Fabricating nanomaterials using a bottom-up approach requires finding 'precursor molecules' that interact and align correctly with each other as they self-assemble. But knowing how precursor molecules will interact and what shapes they will form has been a challenge.
Bottom-up fabrication of graphene nanoribbons is receiving much attention due to their potential use in electronics, tissue engineering, construction, and bio-imaging. One way to synthesise them is by using bianthracene precursor molecules that have bromine 'functional' groups attached to them. The bromine groups interact with a copper substrate to form nano-sized chains. When these chains are heated, they turn into graphene nanoribbons.

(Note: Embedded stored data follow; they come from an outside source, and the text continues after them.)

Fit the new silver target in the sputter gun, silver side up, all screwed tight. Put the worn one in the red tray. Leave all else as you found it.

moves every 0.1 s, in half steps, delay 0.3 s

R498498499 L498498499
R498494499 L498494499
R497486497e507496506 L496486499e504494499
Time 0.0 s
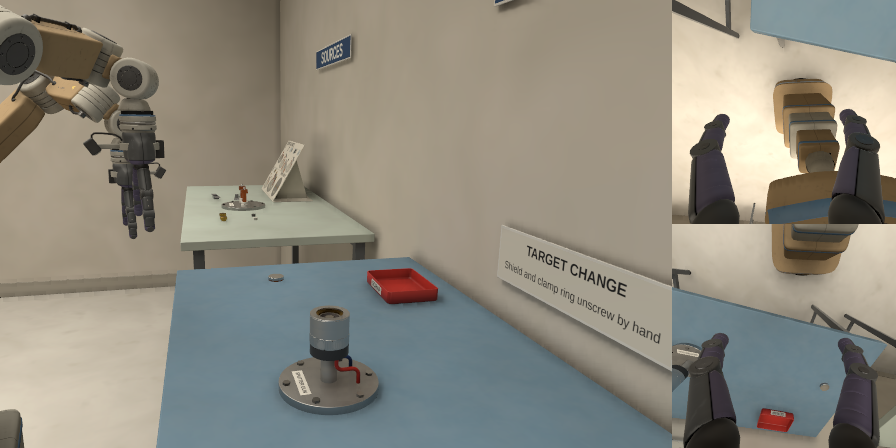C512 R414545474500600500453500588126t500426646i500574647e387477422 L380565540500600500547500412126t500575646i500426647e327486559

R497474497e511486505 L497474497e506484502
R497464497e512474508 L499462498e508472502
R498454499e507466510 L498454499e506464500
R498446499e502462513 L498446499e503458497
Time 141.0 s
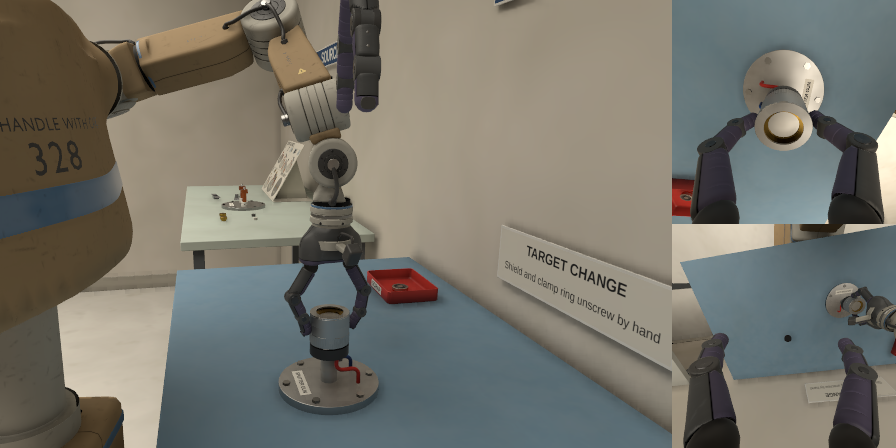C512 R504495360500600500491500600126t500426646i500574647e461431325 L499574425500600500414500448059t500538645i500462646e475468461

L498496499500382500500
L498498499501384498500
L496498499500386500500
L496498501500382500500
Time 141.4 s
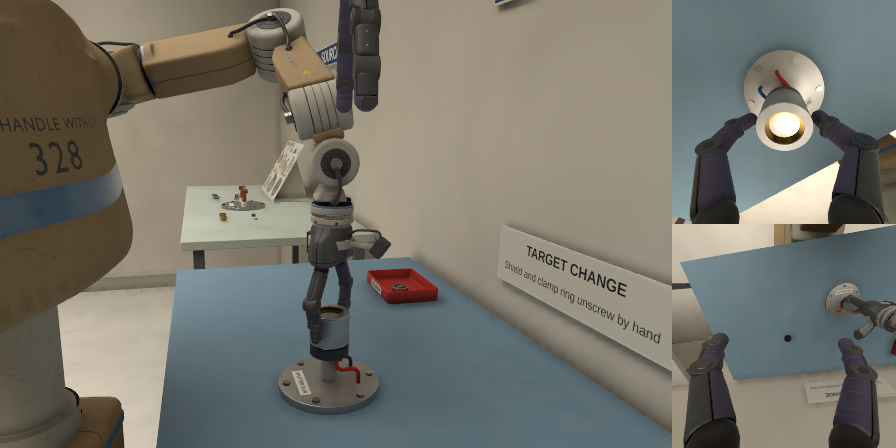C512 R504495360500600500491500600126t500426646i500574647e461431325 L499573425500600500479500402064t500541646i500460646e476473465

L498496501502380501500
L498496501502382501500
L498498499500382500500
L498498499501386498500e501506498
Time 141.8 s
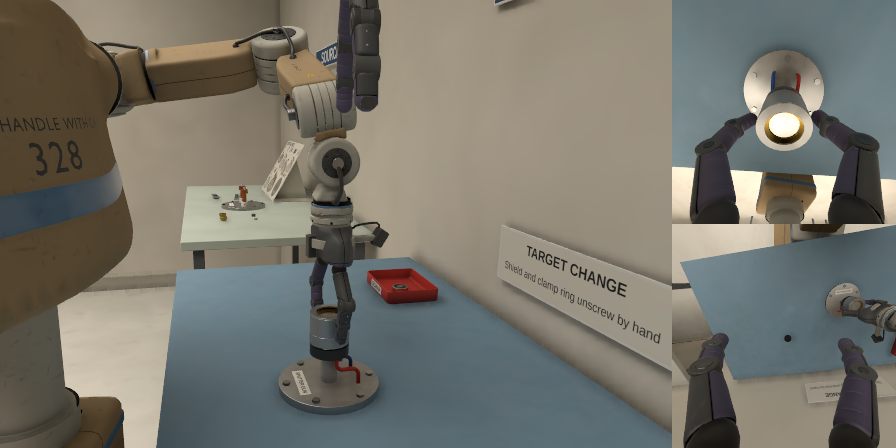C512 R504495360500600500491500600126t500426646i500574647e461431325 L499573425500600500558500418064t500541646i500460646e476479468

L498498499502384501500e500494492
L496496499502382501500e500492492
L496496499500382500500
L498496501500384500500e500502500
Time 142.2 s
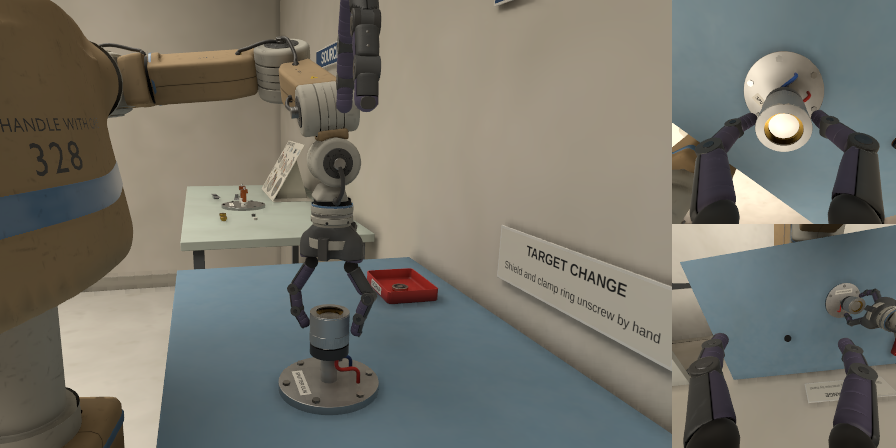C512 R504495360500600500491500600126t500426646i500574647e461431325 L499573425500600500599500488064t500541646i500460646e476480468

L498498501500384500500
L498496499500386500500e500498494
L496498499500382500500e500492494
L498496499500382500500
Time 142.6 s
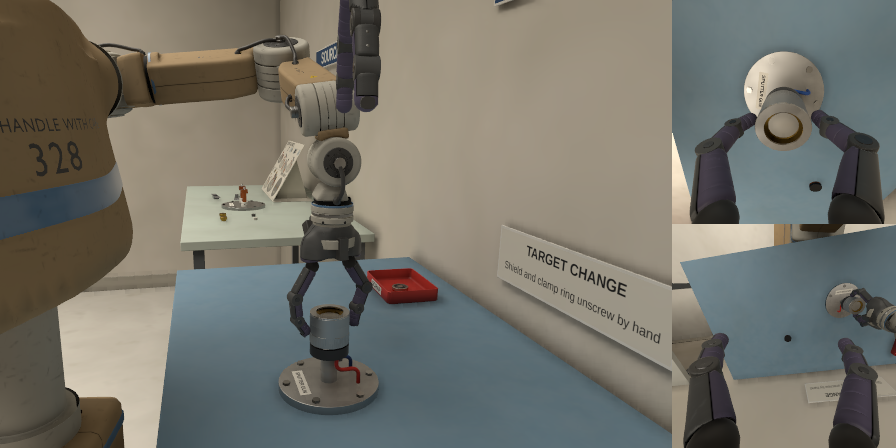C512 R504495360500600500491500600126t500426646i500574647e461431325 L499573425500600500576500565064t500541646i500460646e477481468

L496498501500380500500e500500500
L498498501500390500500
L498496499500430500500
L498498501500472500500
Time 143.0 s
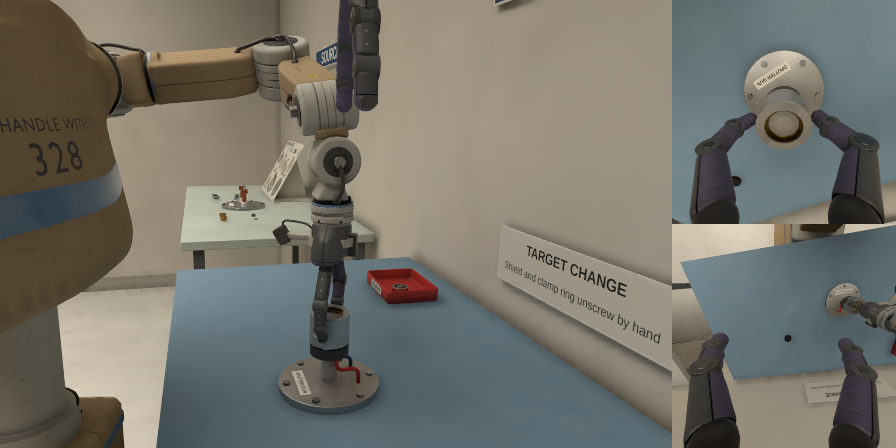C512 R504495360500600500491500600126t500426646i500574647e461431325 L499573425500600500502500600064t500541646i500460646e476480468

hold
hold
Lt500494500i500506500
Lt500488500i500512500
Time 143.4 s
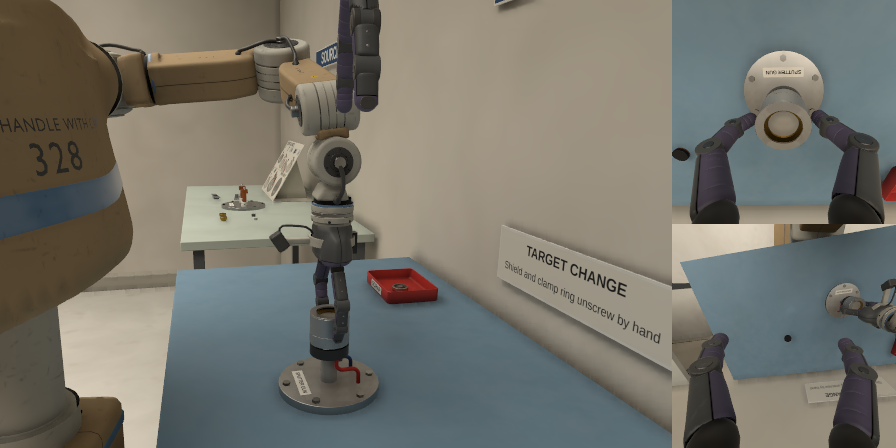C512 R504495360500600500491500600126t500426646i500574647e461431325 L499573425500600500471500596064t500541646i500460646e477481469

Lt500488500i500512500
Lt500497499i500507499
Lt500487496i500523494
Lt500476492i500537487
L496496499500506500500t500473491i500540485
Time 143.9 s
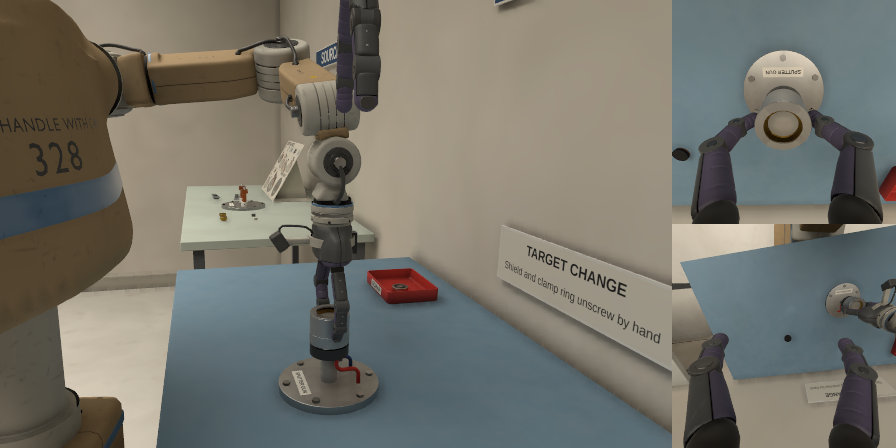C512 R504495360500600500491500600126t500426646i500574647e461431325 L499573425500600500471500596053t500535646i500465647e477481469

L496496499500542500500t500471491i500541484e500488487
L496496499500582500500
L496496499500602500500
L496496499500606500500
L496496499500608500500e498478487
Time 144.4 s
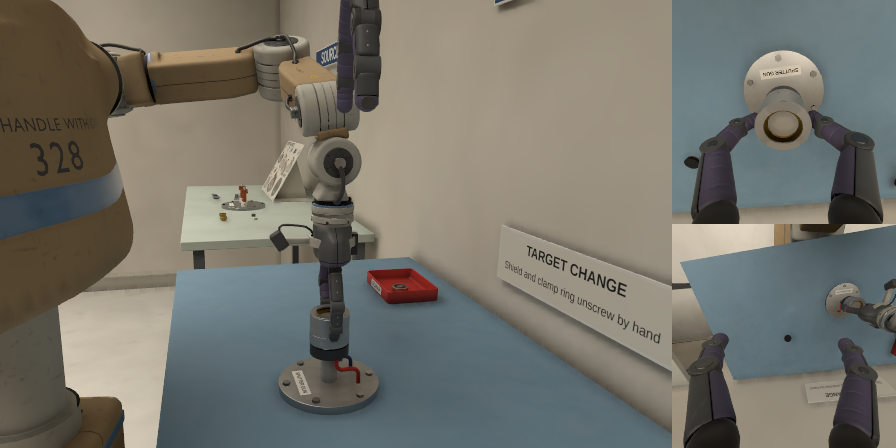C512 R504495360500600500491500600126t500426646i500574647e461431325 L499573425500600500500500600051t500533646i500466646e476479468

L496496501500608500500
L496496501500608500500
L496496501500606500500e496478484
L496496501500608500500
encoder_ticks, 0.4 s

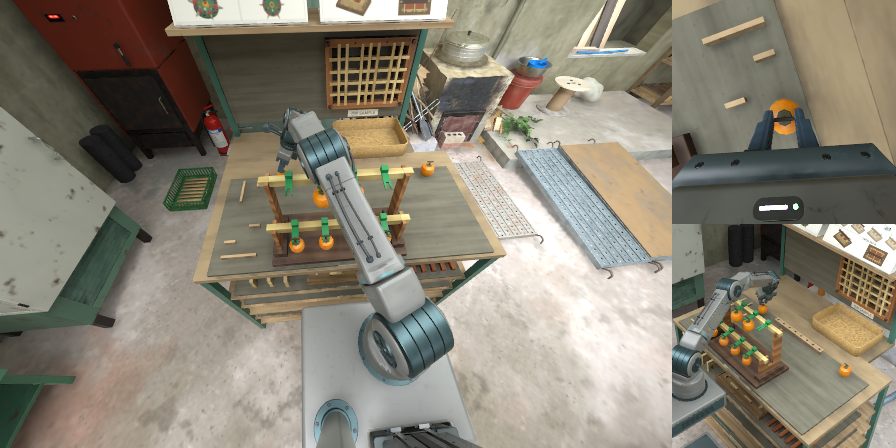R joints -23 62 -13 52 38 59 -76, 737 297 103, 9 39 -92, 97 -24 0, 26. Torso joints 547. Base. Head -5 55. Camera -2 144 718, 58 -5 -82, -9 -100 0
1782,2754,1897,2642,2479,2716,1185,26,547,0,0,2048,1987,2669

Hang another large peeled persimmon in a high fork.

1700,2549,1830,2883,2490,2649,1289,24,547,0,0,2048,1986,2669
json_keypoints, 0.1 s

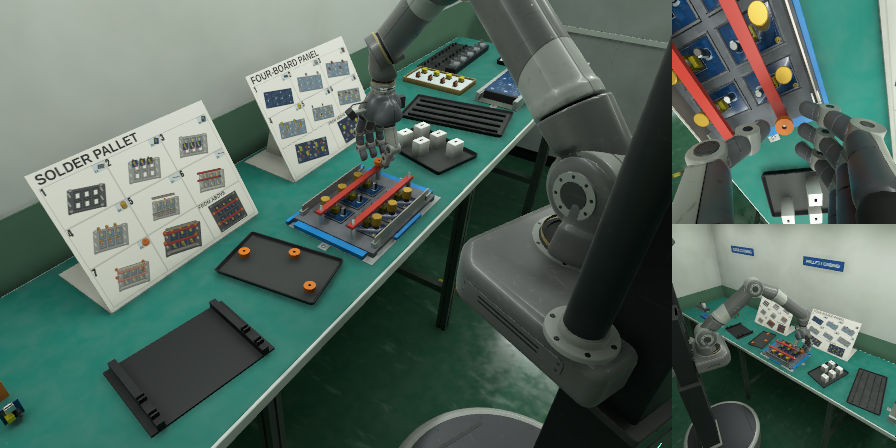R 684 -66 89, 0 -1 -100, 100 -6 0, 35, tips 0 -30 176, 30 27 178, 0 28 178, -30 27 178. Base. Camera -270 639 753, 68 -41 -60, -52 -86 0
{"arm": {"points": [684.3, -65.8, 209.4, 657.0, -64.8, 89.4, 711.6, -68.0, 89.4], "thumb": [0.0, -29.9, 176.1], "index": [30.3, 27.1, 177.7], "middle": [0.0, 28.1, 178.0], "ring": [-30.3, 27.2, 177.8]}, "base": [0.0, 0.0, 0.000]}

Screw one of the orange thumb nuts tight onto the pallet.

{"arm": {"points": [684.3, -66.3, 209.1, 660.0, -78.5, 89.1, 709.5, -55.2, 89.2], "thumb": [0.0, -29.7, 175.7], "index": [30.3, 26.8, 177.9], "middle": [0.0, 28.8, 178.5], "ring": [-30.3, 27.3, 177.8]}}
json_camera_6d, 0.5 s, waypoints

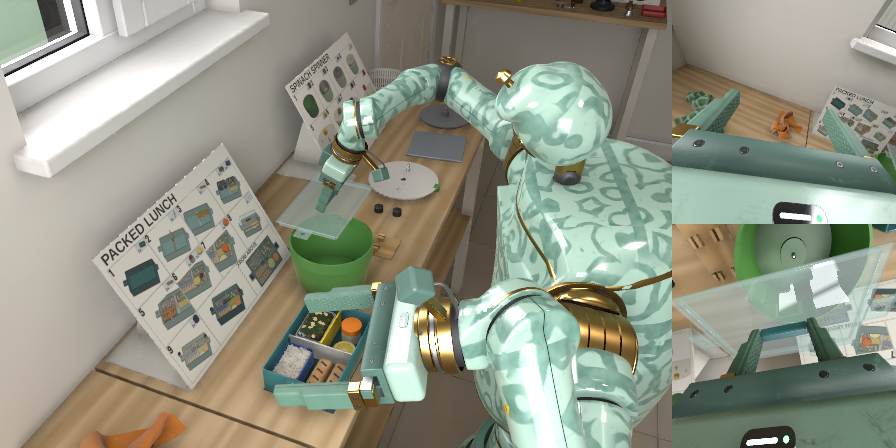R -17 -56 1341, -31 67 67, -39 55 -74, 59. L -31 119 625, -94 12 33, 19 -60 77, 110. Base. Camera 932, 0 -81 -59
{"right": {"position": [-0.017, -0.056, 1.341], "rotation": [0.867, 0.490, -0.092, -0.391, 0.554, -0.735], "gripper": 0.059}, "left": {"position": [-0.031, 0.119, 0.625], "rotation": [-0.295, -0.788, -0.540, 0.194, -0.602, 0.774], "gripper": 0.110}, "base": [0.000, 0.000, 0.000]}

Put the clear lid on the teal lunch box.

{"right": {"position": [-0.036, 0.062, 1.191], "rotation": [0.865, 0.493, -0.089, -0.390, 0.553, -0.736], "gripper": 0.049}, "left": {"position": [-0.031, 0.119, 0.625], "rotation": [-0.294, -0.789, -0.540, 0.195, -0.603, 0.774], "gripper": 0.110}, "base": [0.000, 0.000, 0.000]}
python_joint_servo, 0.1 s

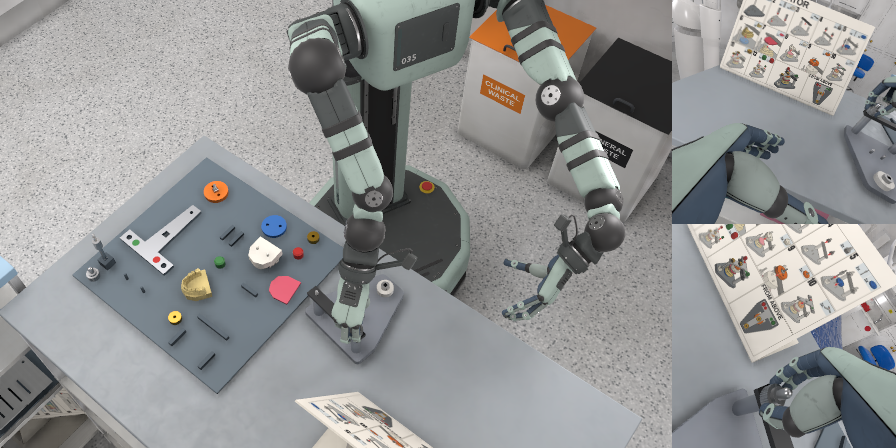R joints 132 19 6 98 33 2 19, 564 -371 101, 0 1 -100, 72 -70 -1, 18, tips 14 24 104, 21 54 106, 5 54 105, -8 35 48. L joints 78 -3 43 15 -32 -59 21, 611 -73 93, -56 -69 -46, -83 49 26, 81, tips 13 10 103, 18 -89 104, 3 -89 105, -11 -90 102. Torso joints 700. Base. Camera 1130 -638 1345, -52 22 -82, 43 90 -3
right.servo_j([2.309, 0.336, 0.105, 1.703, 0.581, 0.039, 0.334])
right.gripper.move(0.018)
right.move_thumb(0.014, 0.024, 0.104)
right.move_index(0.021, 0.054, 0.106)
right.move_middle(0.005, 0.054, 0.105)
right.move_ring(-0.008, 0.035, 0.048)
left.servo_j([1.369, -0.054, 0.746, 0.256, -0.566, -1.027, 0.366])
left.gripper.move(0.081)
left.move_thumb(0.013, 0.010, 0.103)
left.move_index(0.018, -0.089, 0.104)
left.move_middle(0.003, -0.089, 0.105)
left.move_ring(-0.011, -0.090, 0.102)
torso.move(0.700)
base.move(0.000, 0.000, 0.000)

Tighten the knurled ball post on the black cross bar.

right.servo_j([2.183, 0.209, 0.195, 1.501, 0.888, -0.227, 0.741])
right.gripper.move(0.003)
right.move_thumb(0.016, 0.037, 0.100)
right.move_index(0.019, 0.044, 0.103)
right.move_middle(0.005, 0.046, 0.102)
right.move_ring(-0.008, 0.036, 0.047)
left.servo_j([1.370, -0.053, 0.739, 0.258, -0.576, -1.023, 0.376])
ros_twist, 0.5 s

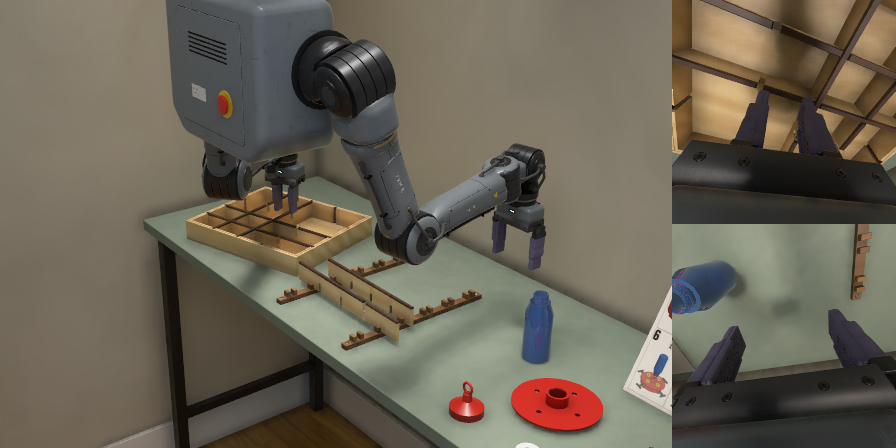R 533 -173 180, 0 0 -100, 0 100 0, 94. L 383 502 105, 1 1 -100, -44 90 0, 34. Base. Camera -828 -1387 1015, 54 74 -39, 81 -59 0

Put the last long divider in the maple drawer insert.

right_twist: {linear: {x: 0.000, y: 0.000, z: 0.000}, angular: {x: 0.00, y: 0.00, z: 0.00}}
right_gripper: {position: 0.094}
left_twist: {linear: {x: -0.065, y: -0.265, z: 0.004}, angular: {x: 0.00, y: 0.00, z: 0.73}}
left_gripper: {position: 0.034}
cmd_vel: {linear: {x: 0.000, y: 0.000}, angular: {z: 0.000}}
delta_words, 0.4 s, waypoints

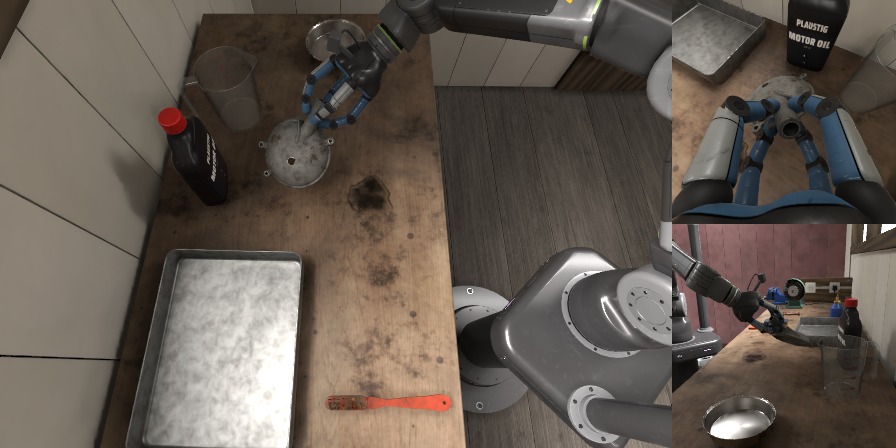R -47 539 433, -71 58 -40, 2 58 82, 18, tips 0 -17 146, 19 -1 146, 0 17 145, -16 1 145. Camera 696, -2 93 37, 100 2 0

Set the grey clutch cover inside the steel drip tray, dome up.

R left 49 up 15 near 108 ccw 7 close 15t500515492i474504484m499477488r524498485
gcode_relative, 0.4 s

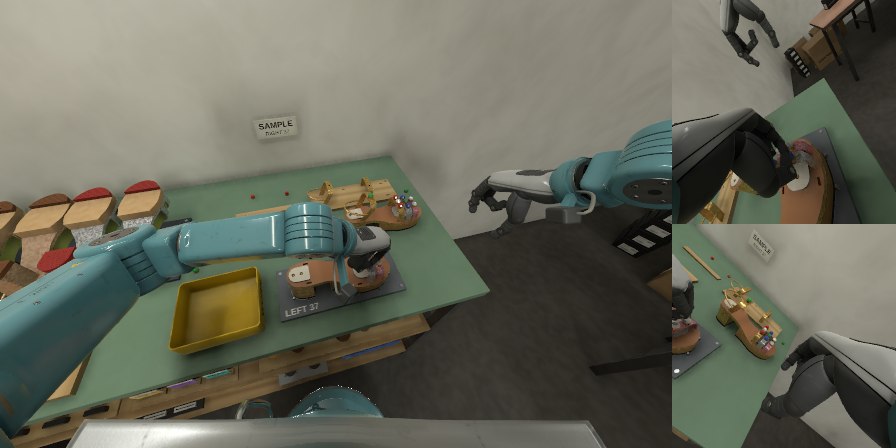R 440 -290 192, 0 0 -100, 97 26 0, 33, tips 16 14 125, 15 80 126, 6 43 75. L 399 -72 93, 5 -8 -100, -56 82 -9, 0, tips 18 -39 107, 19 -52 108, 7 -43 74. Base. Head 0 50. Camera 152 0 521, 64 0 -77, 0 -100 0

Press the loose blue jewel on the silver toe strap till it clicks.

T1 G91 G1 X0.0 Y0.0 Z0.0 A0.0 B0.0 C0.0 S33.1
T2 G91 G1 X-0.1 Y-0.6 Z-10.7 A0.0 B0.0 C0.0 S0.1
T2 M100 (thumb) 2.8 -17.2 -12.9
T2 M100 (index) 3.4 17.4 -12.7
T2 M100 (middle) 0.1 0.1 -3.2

The approach was developed by Daniel Packwood of Kyoto University's Institute for Integrated Cell-Material Sciences (iCeMS) and Taro Hitosugi of the Tokyo Institute of Technology, who tested their simulator using this method for building graphene nanoribbons.
Data was input into the model about the chemical properties of a variety of molecules that can be attached to bianthracene to 'functionalise' it and facilitate its interaction with copper. The data went through a series of processes that ultimately led to the formation of a 'dendrogram'.
According to the team, this showed that attaching hydrogen molecules to bianthracene led to the development of strong one-dimensional nano-chains. Fluorine, bromine, chlorine, amidogen, and vinyl functional groups led to the formation of moderately strong nano-chains. Trifluoromethyl and methyl functional groups led to the formation of weak 1D islands of molecules, and hydroxide and aldehyde groups led to the formation of strong two-dimensional tile-shaped islands.
The information produced in the dendogram changed based on the temperature data provided. The above categories apply when the interactions are conducted at -73°C. The results changed with warmer temperatures. The researchers recommend applying the data at low temperatures where the effect of the functional groups' chemical properties on nano-shapes are most clear.
The technique can be applied to other substrates and precursor molecules. The researchers describe their method as analogous to the periodic table of chemical elements, which groups atoms based on how they bond to each other.
However, the researchers say that in order to “truly prove” that the dendrograms or other informatics-based approaches can be as valuable to materials science as the periodic table, they must incorporate them in a real bottom-up nanomaterial fabrication experiment.